I then tried to write a basic file conversion routine:

File.open(target, 'w', encoding: Encoding::UCS_2BE) do |file|
  File.open(source, 'r', encoding: Encoding::UTF_8).each_line do |line|
    output.puts(line)
  end
end

This resulted in all kinds of weird characters in the file.
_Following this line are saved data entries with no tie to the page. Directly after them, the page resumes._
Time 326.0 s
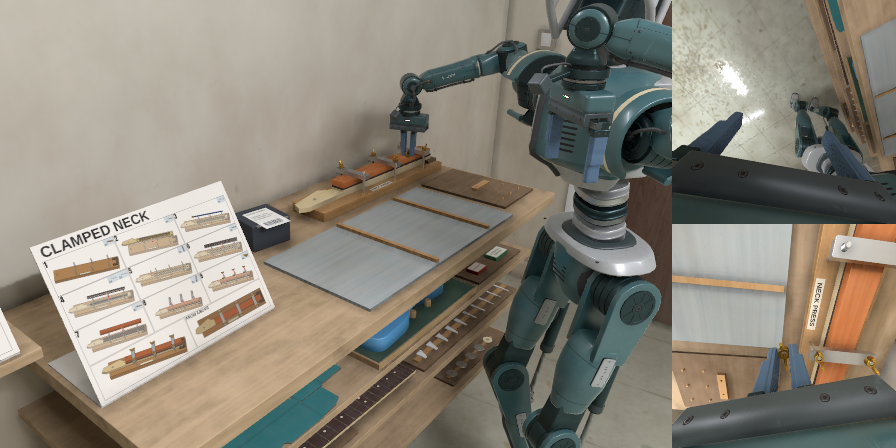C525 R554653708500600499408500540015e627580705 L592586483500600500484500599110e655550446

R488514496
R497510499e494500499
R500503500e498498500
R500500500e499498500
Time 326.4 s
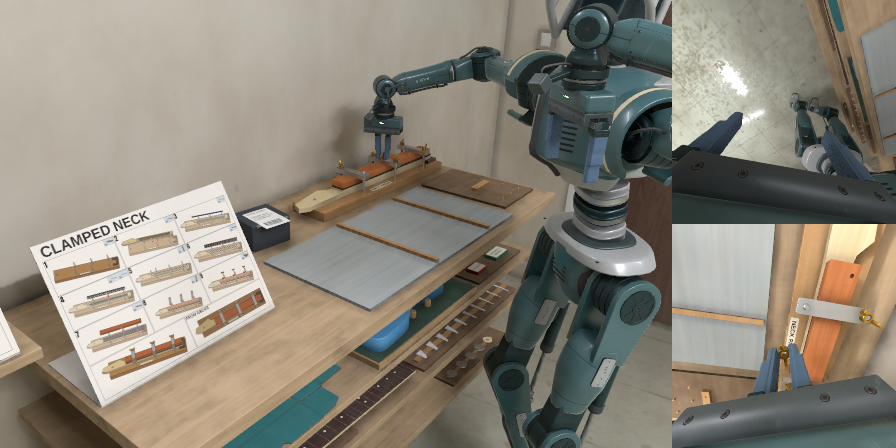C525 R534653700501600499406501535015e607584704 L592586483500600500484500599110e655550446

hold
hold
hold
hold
Not sure what is going wrong.

Is there a better way to approach this problem of converting UTF-8 data to UCS-2 in Ruby? I really wouldn't mind this actually being changed in the string to \u2126 as a literal part of the string rather than the actual value.

Help!

Temporary Workaround

I monkey-patched this to do what I want. It's not very elegant, but it does the job (and yes, I know it's not pretty... it's just a hack to get what I need):

def hacky_encode
  encoded = self
  unless encoded.ascii_only?
    encoded = scan(/./).map do |char|
      char.ascii_only? ? char : char.unpack('U*').map { |i| '\\u' + i.to_s(16).rjust(4, '0') }
    end.join
  end
  encoed
end

Which can be used:

"7.0mΩ".hacky_encode
el n00b
  • 1,957
  • 7
  • 37
  • 64
  • It's not ruby, but what about using `iconv`? (https://stackoverflow.com/questions/64860/best-way-to-convert-text-files-between-character-sets?rq=1) – Jared Beck Oct 25 '18 at 16:27
  • Something like `string.unpack('U*').map { |i| "\\u" + i.to_s(16).rjust(4, '0') }.join` converts ALL characters, which is not what I'm looking for. – el n00b Oct 25 '18 at 16:28
  • @Jared unfortunately I can't use `iconv`. I get all kinds of weird characters as in the example above, but I cannot expect that to be installed on the machines it runs on. – el n00b Oct 25 '18 at 16:29
  • When you say "export the data to a file" what type of data, and what type of file? Can you just set the encoding in the file itself assuming it contains string data only? – lacostenycoder Oct 25 '18 at 18:41
  • Also, when you say "This resulted in all kinds of weird characters in the file." What are you using to read the file? Whatever it is will need to deal with the encoding you use when creating the file. So there's that. What is the intended purpose of the encoded file? – lacostenycoder Oct 25 '18 at 18:47
  • @lacostenycoder it's data where I don't know what will be coming in as it comes from different sources (unfortunately). I was using just vi to try and read the files on my local machine. – el n00b Oct 26 '18 at 02:21
  • What you have not explained is "who is the intended reader of the file?" That should determine what format you want to encode TO. You shouldn't care what it looks like in vim so long as the intended user of the file will use the encoding you chose to output to. – lacostenycoder Oct 26 '18 at 11:41
  • @lacostenycoder it's intended to be machine readable but the file cannot be read on the opposing end of the spectrum (which I am assuming is a Microsoft SQL Server or C# implementation, I cannot be sure). – el n00b Oct 29 '18 at 15:22

0 Answers0